Past TikTok and WeChat: How Biden’s New EO Might Impression Overseas-Owned Apps | Sheppard Mullin Richter & Hampton LLP

[co-author: Patrick Diaz*]

June 2021, President Biden signed an Executive Order (“EO”) revoking Trump’s orders on TikTok and WeChat. Instead, President Biden’s PO is subjecting software applications controlled or owned by “foreign adversaries” (i.e. China, Cuba, Iran, North Korea, Russia and Nicolas Maduro) to a Commerce Department-led review process to assess whether an app is represents the US national security concerns. This EO fits in with the broader confrontation between the US and China when it comes to new technology, sensitive personal information, and the threats we see from cyberattacks, the vulnerabilities in US Exploit IT systems.

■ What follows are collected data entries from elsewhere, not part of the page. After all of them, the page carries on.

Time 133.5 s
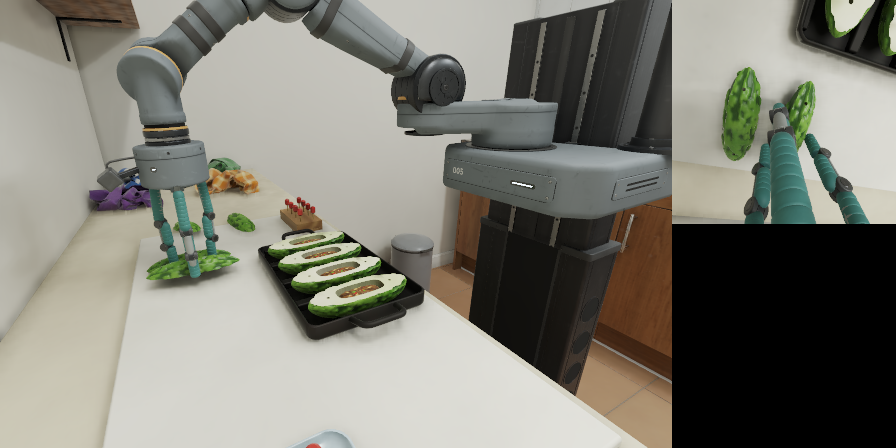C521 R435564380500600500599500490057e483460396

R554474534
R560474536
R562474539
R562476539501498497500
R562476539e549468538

According to the Biden administration, the orders issued by Trump (which we have discussed here and here) were revoked because they did not contain “understandable criteria” for assessing the national security risks emanating from software applications and were therefore unenforceable. As a context, the TikTok and WeChat orders were processed intensively, although provisional injunctions of the orders nationwide until late summer 2020. These cases froze the conflict between the Chinese social media companies and the US government – which is why these apps are still running are widespread and currently in use in the United States.

Unlike the TikTok and WeChat orders, the most recent EO isn’t aimed at a single company. Therefore, any app owned by a “foreign adversary” that poses a threat to national security could potentially be subject to restrictions upon scrutiny by the Department of Commerce. The review process will be similar to that described in Executive Order (“EO 13873”) relating to Information and Communication Technologies or Services (“ICTS”) with “Foreign Adversaries” with the Department of Commerce prohibiting, approving, or having the covered transaction Approve conditions (see our discussions on this EO here and here). Ultimately, the end result could be the same: TikTok and WeChat usage may be restricted in the United States because the US government determines that TikTok and WeChat pose too great a threat to national security. However, this EO aims for a principle verification process that would also apply to other apps (i.e. the next TikTok or WeChat).

Which software applications are covered by the EO?

It’s all about the data. The underlying concern that Trump’s TikTok and WeChat orders were supposed to address was the threat posed by Chinese actors gaining access to sensitive personal data of US citizens. Biden’s EO aims at the same cause, but covers all apps used on mobile devices, tablets and computers that “collect, process or transmit data over the Internet”. A large part of the apps currently on the market could fall within the remit of the PO. However, a limiting factor is that the apps must also be designed, developed, manufactured or provided by persons who are owned or controlled by a “foreign adversary” or under the jurisdiction of a “foreign adversary” – i.e. China, Cuba, Iran, North Korea, Russia and the Maduro regime. So apps like WeChat and TikTok are covered products under the EO.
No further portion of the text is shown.